Quand Lucien Clergue apprivoisait Cocteau et ses créatures dans le temple des Baux
C’était, hier, jour de vernissages aux Transphotographiques. Du voyage d’Ulysse nourri des mots inspirés d’Agnès Varda à la plongée flamboyante de Lucien Clergue dans l’univers de Cocteau.

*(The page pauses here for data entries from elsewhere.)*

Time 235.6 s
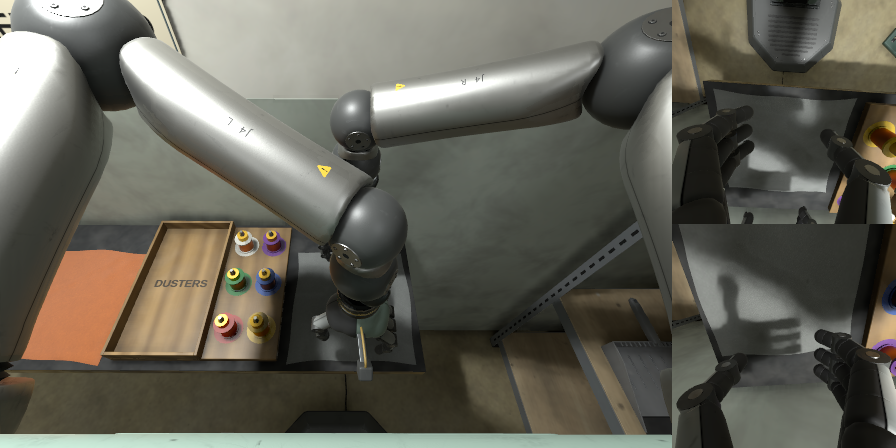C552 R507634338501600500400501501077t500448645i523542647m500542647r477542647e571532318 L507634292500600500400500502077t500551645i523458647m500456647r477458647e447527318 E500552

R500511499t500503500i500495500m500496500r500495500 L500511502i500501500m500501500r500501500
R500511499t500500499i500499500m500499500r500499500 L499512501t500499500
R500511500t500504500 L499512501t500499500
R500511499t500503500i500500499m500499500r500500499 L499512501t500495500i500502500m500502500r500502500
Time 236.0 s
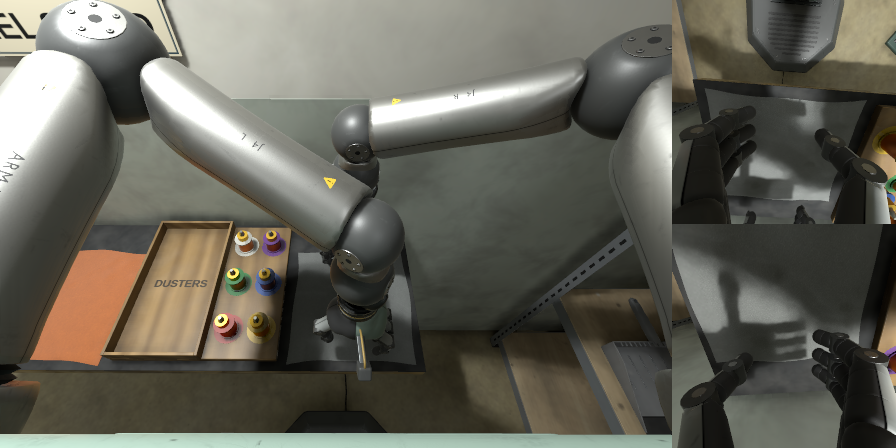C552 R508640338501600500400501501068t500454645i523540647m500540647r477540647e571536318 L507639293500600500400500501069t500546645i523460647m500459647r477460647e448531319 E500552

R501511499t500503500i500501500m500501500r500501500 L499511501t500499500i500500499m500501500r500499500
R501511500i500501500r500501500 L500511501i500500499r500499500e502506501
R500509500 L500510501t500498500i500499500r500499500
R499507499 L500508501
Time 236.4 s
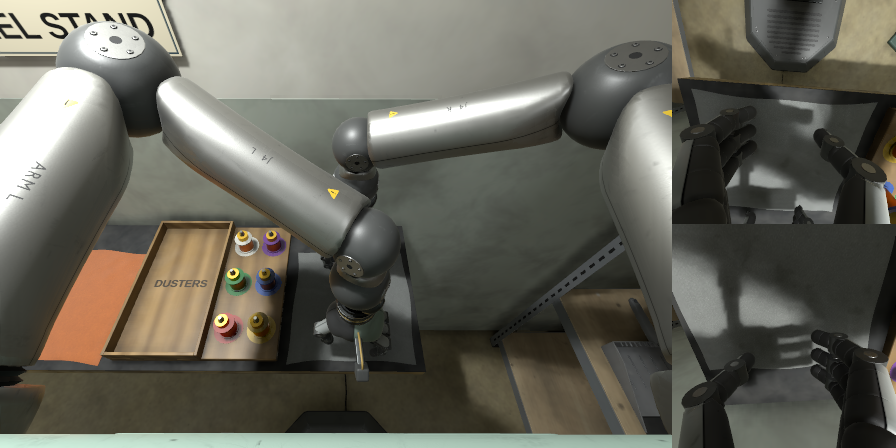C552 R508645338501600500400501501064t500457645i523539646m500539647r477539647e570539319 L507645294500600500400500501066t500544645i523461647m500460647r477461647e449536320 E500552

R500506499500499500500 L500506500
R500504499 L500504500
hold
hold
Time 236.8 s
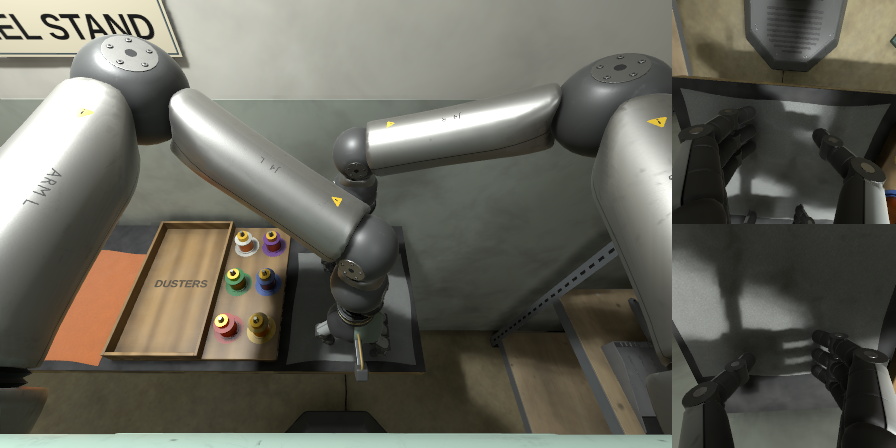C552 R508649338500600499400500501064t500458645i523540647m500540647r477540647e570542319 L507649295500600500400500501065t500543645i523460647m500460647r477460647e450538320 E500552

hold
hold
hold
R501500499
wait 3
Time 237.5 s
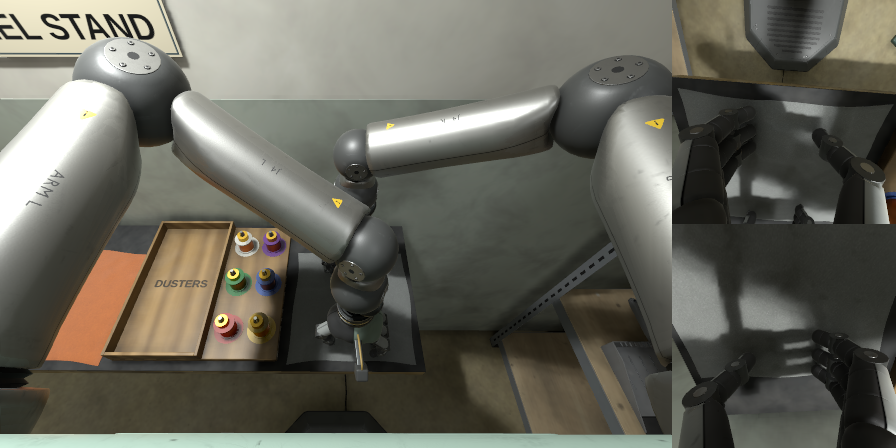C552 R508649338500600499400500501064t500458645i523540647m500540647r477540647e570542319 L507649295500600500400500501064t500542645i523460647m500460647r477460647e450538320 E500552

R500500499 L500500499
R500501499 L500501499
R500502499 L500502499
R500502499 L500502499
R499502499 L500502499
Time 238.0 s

Dans les carrières des Baux, temples aux ombres qui cascadent, la créature aux multiples visages se dresse, suspendue. Des lignes lumineuses, ailes très fines, l’inscrivent en plein mystère. Mythologie en train de se construire, captée par l’oeil du photographe, le jeune Lucien Clergue, sur le tournage du Testament d’Orphée par Cocteau, en 1959. « Je suis un Méditerranéen, je suis très à l’aise dans la mythologie, confie-t-il. On mangeait ici avec Minerve ; j’avais croisé Œdipe à Arles, c’était un harki aveugle avec sa fille ; je photographiais des charognes au bord du Rhône en pensant à Antigone… » Chargé des repérages et « des affaires gitanes », L. Clergue a fixé, dans ces carrières que le cinéaste comparait au tombeau d’Agamemnon, l’oeil du sphinx Cocteau, visage de silex sous le souffle d’une aile, ou un centaure de carnaval sous la plaie d’une fenêtre… Il a saisi Cocteau dansant dans son univers, en apesanteur grave, en in-quiétude un rien poseuse, parti dans un ailleurs que la photographie désigne sans l’élucider. Avec l’éblouissement du hasard (« Pour la scène où Cocteau est tué par Minerve, il avait écrit « bruit d’avion », et un avion est passé au moment où la scène a été tournée »). Avec la malice qui fixe l’envers du décor, les cocasseries du mythe et qui n’hésite pas à placer le maître devant un ventilateur dont les pales sont autant de rayons ou de cheveux défaits. Cette superbe série le montre, Lucien Clergue agit, lui aussi, en poète.
Christian Furling
Voix du Nord du 11 mai 2007
► Jusqu’au 17 juin, palais Rihour, place Rihour à Lille. Du lundi à samedi, de 9 h 30 à 18 h 30; dimanche, de 10 h à 12 h et de 14 h à 17 h.